Ils ont peur que le rôle traditionnel du médecin comme guide en matière de traitement soit diminué et que les patients s'appuient sur les applications de m-santé ou sur Internet pour diriger leur propre santé sur leurs Smartphones.

Cependant Frost & Sullivan attire l'attention sur le fait que sans une recherche clinique de qualité pour les soutenir, les applications mobiles de santé pourraient s'avérer un gaspillage des ressources informatiques.

En 2011, il y avait déjà 17 000 applications de santé pour iPhones, Android et autres smartphones et tablettes, selon le cabinet d'analyses. Les applications de santé réalisent des tâches plutôt simples comme compter les calories mais elles aident aussi les consommateurs et les professionnels de santé à suivre de près et partager des informations confidentielles pour un nombre croissant de maladies complexes.

Insuffisance cardiaque, maladies respiratoires et mentales ...



Insuffisance cardiaque, maladies respiratoires et mentales

Cela comprend l'insuffisance cardiaque, les maladies respiratoires et mentales. «Les applications de santé représentent un outil formidable pour informer et soutenir les patients dans l'autogestion de leur santé et leur bien-être, » pense Malgorzata Filar, Analyste chez Frost & Sullivan.

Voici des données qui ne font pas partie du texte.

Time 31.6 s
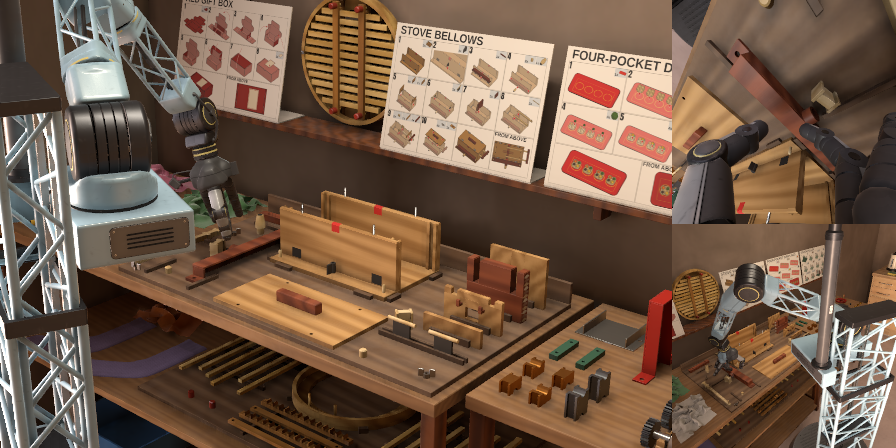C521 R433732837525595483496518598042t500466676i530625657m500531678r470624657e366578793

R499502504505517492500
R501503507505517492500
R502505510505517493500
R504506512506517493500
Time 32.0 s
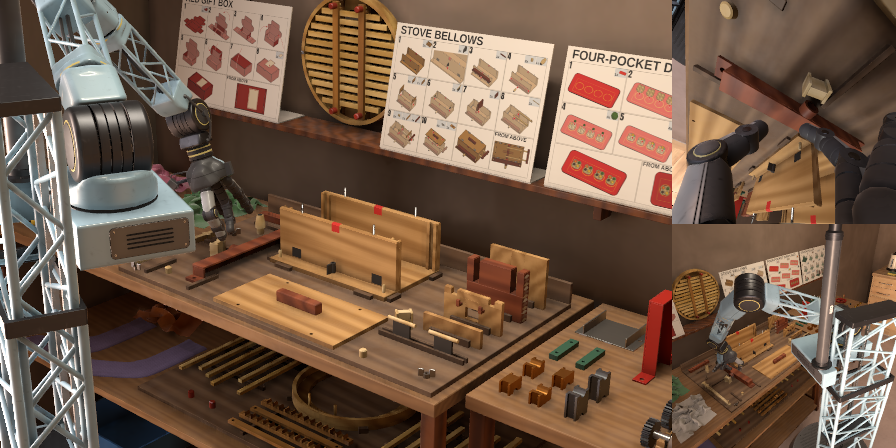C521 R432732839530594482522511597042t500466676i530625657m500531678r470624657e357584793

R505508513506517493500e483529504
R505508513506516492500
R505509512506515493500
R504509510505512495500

Actuellement, les applications simples qui peuvent être facilement téléchargées sur un smartphone ou une tablette représentent la majorité des applications de santé, dénommées m-santé. Elles requièrent des outils et des calculateurs peu sophistiqués avec un degré de sécurité et d'analyse moins élevés que celles destinées aux professionnels de santé.

Souvent, les applications suivent les séances d'entraînement et les régimes. Reste que bien peu d'entre elles sont destinées aux réels problèmes, comme la gestion de maladies chroniques.

Si l'avenir des applications de santé est prometteur, certains problèmes doivent cependant être résolus avant que patients et professionnels puissent réellement profiter des avantages de la santé mobile, estime le cabinet Frost & Sullivan. 

« Obtenir de bons résultats dépend de l'engagement des patients dans leur traitement. De nombreuses affections chroniques requièrent un respect scrupuleux de comportements volontaires comme le contrôle de l'alimentation et du poids, le choix d'options saines. Les programmes les mieux pilotés échouent souvent parce que ces changements de style de vie sont difficiles à suivre de façon constante sur une longue période, » remarque Malgorzata Filar.

La demande pour la m-santé va continuer d'augmenter ...



La demande pour la m-santé va continuer d'augmenter

Cependant, grâce à la télémédecine et aux soins à domicile pour les personnes âgées qui émergent comme un nouveau mode de prestation de soins, ainsi qu'à l'adoption croissante des appareils mobiles et aux avancées technologiques, la demande d'applications de m-santé va continuer d'augmenter.

« Avec des applications de santé de plus en plus personnalisées, sophistiquées et basées sur le web, le marché est prometteur pour les développeurs d'applications de santé et les vendeurs de technologie, » annonce Malgorzata Filar. 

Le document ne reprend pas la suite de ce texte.